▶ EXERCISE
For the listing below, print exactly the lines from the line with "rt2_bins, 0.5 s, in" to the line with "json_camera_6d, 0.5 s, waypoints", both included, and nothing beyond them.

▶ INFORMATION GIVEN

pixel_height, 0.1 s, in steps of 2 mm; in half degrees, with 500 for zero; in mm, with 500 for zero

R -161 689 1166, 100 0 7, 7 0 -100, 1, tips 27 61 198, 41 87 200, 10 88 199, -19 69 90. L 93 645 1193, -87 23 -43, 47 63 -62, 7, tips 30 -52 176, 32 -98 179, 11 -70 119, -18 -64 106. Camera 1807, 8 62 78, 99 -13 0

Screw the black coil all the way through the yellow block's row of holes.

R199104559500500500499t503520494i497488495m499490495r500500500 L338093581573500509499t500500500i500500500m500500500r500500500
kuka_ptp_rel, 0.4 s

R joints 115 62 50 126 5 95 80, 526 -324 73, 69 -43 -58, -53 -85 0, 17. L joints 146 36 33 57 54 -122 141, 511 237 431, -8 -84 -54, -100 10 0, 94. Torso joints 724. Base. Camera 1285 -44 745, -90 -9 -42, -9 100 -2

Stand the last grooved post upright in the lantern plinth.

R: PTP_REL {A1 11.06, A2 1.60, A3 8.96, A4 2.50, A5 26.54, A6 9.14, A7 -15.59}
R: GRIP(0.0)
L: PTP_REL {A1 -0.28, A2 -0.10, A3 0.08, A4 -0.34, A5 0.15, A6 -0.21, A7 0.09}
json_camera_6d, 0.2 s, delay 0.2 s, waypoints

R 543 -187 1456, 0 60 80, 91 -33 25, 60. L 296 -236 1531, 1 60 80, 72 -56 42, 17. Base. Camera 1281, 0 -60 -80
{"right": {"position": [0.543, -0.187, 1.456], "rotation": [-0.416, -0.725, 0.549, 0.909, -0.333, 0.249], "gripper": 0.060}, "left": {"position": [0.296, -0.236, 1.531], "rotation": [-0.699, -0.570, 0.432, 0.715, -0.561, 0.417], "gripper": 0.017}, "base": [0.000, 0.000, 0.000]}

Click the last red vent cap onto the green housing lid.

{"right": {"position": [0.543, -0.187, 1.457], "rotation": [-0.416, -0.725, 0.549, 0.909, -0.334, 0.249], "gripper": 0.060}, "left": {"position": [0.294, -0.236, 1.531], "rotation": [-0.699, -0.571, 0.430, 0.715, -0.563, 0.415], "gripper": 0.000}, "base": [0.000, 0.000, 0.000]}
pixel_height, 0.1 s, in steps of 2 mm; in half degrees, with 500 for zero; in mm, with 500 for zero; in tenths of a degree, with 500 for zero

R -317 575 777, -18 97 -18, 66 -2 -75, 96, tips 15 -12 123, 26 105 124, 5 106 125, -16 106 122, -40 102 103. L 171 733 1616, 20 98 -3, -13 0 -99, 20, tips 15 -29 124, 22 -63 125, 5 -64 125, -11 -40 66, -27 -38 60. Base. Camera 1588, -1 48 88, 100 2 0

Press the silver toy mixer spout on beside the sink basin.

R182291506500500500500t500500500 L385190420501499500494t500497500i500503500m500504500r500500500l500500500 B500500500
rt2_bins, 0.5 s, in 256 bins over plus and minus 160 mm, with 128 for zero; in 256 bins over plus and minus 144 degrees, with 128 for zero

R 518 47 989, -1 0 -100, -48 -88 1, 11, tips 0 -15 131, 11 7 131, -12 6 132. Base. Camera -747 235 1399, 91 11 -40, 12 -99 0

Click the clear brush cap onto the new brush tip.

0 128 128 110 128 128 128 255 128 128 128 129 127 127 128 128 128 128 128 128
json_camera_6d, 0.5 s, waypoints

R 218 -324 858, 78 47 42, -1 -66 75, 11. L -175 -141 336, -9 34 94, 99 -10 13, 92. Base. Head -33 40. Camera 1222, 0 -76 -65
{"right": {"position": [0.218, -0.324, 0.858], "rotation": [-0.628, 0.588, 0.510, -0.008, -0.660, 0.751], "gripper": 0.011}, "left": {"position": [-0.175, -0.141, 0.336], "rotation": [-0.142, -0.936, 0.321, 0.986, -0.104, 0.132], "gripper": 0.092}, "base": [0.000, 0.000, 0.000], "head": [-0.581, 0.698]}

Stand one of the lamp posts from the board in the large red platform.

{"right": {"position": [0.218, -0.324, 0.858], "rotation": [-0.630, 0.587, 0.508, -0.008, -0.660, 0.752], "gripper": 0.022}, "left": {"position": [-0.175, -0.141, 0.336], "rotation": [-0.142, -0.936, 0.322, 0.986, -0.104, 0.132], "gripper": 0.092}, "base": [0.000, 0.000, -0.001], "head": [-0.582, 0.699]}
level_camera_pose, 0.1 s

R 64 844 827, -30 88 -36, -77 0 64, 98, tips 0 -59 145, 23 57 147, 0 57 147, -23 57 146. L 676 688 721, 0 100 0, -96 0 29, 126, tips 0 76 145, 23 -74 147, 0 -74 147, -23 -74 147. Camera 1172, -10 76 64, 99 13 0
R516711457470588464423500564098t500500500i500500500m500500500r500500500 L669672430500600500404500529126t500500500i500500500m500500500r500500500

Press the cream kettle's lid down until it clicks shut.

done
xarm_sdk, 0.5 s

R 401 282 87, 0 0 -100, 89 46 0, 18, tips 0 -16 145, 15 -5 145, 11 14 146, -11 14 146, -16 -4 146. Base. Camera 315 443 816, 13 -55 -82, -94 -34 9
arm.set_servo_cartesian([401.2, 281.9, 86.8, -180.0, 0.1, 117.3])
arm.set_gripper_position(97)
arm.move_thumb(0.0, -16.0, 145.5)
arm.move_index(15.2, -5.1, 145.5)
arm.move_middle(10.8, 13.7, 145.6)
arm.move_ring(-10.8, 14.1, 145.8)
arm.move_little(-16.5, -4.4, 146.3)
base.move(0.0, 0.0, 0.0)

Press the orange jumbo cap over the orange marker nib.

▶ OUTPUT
rt2_bins, 0.5 s, in 256 bins over plus and minus 160 mm, with 128 for zero; in 256 bins over plus and minus 144 degrees, with 128 for zero

R 518 47 989, -1 0 -100, -48 -88 1, 11, tips 0 -15 131, 11 7 131, -12 6 132. Base. Camera -747 235 1399, 91 11 -40, 12 -99 0

Click the clear brush cap onto the new brush tip.

0 128 128 110 128 128 128 255 128 128 128 129 127 127 128 128 128 128 128 128
json_camera_6d, 0.5 s, waypoints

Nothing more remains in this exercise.